EUR-Lex Access to European Union law

Back to EUR-Lex homepage

This document is an excerpt from the EUR-Lex website

Document 62016TN0325

Zaak T-325/16: Beroep ingesteld op 24 juni 2016 — České dráhy/Commissie

PB C 314 van 29.8.2016, p. 26–26 (BG, ES, CS, DA, DE, ET, EL, EN, FR, HR, IT, LV, LT, HU, MT, NL, PL, PT, RO, SK, SL, FI, SV)

29.8.2016   

NL

Publicatieblad van de Europese Unie

C 314/26


Beroep ingesteld op 24 juni 2016 — České dráhy/Commissie

(Zaak T-325/16)

(2016/C 314/36)

Procestaal: Tsjechisch

Partijen

Verzoekende partij: České dráhy, a.s. (Praag, Tsjechië) (vertegenwoordigers: K. Muzikář, J. Kindl, advocaten)

Verwerende partij: Europese Commissie

Conclusies

besluit C(2016) 2417 final van de Europese Commissie van 18 april 2016 (zaak AT.40156 — Falcon) nietig verklaren;

de Commissie verwijzen in alle kosten van České dráhy in deze procedure.

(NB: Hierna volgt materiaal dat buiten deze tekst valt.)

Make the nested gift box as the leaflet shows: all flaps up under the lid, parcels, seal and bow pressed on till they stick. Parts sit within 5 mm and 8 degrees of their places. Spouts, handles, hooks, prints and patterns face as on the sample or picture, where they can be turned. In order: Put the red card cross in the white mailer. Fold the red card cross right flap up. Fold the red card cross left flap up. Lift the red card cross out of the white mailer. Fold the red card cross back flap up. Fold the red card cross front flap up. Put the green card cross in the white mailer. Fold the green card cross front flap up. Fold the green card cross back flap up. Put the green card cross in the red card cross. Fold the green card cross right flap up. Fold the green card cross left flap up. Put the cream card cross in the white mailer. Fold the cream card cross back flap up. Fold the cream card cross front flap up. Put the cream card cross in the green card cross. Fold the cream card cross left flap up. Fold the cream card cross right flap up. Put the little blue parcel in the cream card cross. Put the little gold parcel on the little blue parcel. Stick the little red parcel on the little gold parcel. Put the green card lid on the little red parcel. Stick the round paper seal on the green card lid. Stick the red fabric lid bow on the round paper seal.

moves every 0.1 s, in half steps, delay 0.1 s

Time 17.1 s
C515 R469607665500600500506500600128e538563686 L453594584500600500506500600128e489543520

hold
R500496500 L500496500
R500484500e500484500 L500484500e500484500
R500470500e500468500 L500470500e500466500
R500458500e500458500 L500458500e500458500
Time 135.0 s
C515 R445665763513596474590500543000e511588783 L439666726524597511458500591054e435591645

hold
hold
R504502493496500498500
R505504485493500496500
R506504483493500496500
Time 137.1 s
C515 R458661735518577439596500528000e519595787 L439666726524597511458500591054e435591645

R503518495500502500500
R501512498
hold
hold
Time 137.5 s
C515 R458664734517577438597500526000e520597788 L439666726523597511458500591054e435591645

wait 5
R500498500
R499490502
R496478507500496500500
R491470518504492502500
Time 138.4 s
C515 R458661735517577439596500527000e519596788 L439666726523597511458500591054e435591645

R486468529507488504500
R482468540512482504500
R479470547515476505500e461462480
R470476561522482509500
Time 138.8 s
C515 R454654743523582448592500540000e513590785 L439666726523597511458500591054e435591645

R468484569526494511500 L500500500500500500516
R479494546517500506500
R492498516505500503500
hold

Middelen en voornaamste argumenten

Ter ondersteuning van haar beroep voert verzoekster zes middelen aan.

1.

Eerste middel, inhoudend dat het bestreden besluit inzake een inspectie in verband met de deelname aan mededingingsverstorend gedrag, dan wel de inspectie zelf, een willekeurige en onevenredige inmenging in verzoeksters privésfeer vormt

Het bestreden besluit is in strijd met het evenredigheidsbeginsel vastgesteld, aangezien de wezenlijke informatie al voorhanden is in het dossier van de procedure bij de nationale mededingingsautoriteit, en in dezelfde zaak ook twee civielrechtelijke procedures worden gevoerd. Het met het bestreden besluit nagestreefde doel zou bovendien ook kunnen worden bereikt op een minder ingrijpende manier die de omvang van de inbreuk op verzoeksters grondrechten zou beperken.

2.

Tweede middel, inhoudend dat het bestreden besluit niet voldoet aan de eisen inzake de kwaliteit van de motivering en de afbakening van het voorwerp en doel van de inspectie

In het bestreden besluit heeft de Commissie het voorwerp en doel van de inspectie op ontoelaatbaar ruime wijze afgebakend. Zij heeft het bestreden besluit ook onvoldoende gemotiveerd. In de motivering van het bestreden besluit heeft de Commissie de bij de inspectie te verifiëren feiten en aannames niet concreet duidelijk gemaakt. Ook heeft zij voor haar verdenkingen geen indirect bewijsmateriaal aangedragen. Verzoekster heeft aan de hand van de wijze waarop in het bestreden besluit en de motivering ervan het voorwerp en doel van de inspectie zijn afgebakend, niet met voldoende duidelijkheid kunnen vaststellen welke verplichtingen daarmee gepaard gingen. Het bestreden besluit maakt dusdoende ook inbreuk op verzoeksters rechten van verdediging.

3.

Derde middel, inhoudend dat er geen bewijs, ook geen indirect bewijs, voorhanden is waarop de verdenking kan worden gebaseerd dat verzoekster zich schuldig heeft gemaakt aan mededingingsverstorend gedrag dat de grondslag zou kunnen vormen voor de vaststelling van het bestreden besluit en het uitvoeren van een inspectie. Het in de procedure bij de nationale mededingingsautoriteit bijgebrachte bewijs sluit deze verdenking zelfs uit.

4.

Vierde middel, inhoudend dat de Commissie niet bevoegd was om het bestreden besluit vast te stellen of de inspectie te verrichten, aangezien het beweerde mededingingsverstorende gedrag van verzoekster de handel tussen lidstaten in elk geval niet kan beïnvloeden en verzoekster in deze zaak geen machtspositie kan hebben op de interne markt of op een wezenlijk deel daarvan.

5.

Vijfde middel, inhoudend dat het in strijd is met het rechtszekerheidsbeginsel en het beginsel van bescherming van gewettigd vertrouwen om meer dan vier jaar na aanvang van de procedure bij de nationale mededingingsautoriteit het bestreden besluit vast te stellen en een inspectie uit te voeren.

6.

Zesde middel, inhoudend dat het bestreden besluit en de daarmee samenhangende benadering van de Commissie inbreuk hebben gemaakt op de rechten die verzoekster geniet uit hoofde van artikel 7 van het Handvest (of artikel 8 van het EVRM) en artikel 48 van het Handvest (of artikel 6 van het EVRM).